SPFとは
SPF (Sender Policy Framework)とは、 電子メールの送信元ドメインが詐称されていないかを検査するための仕組みです。 SPFの仕様は、 RFC4408(*1)で定められています。
インターネットでメール送信に使用されるプロトコルであるSMTP (Simple Mail Transfer Protocol)は、 差出人のメールアドレス(Fromアドレス)を自由に設定することが可能です。 このため、 送信元を偽った「なりすましメール」を簡単に送ることができてしまい、 これが迷惑メールに利用されてきました。
SPFは、こうしたメールアドレスにおけるなりすましを防ぐための技術の一つで、 DNSを利用するのが特徴です。 ドメインをSPFに対応させるには、 そのドメインのゾーンデータにSPFレコード(*2)という情報を追加します。 SPFレコードには、 そのドメイン名を送信元としてメールを送ってもよいサーバのIPアドレス等を記述します。
一方、SPFに対応したメール受信サーバは、 メールの受信時にそのメールの送信元となっているドメイン(*3)のSPFレコードを、 DNSで問い合わせます。 送信元のサーバ(*4)がSPFレコード中で許可されていない場合は、 送信ドメインの詐称が行われたと判断して、 受信を拒否するなどの処理を行います。
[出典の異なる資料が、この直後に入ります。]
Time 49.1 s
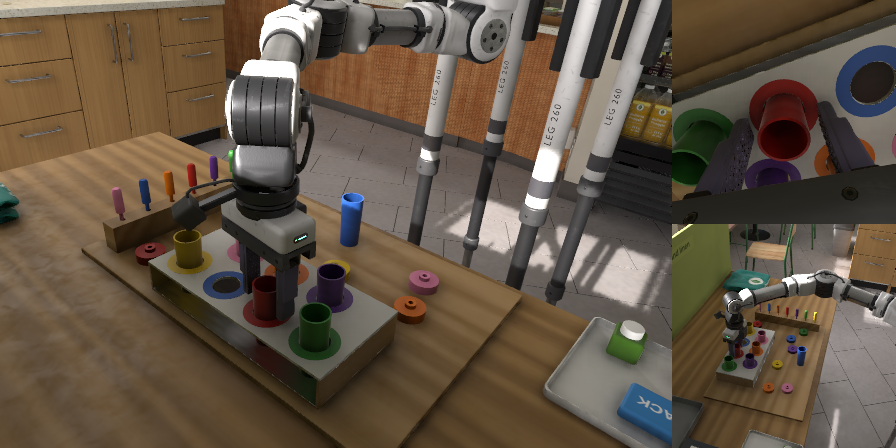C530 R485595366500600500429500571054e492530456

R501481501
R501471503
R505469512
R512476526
つまりSPFは、送信元サーバのIPアドレスとDNSを利用して、 あらかじめ想定された送信元以外からのなりすましメールを検出できるようにする機構で、 より多くのドメインがこの仕組みに対応することで、 その効果が高くなります。
*1 Sender Policy Framework (SPF) for Authorizing Use of Domains in E-Mail, Version 1
http://www.ietf.org/rfc/rfc4408.txt
*2 SPFレコードのためのRR(リソースレコード)として"SPF"がRFC4408で定義されていますが、 これを扱えないプログラムのために、 同RFCでは併せてTXTレコードでも同一の内容を記述するべきとされています。
*3 RFC4408では、 envelope from (SMTPのMAILコマンドで使用されたメールアドレス)のチェックは必須で、 HELOドメイン(SMTPのHELOコマンドで使用されたドメイン名)のチェックも推奨されていますが、 どのドメイン名を使うかは実装により異なります。
*4 ここでの送信元のサーバとは、 受信側ネットワークのサーバにSMTPのセッションを確立して接続してきたサーバのことを指します。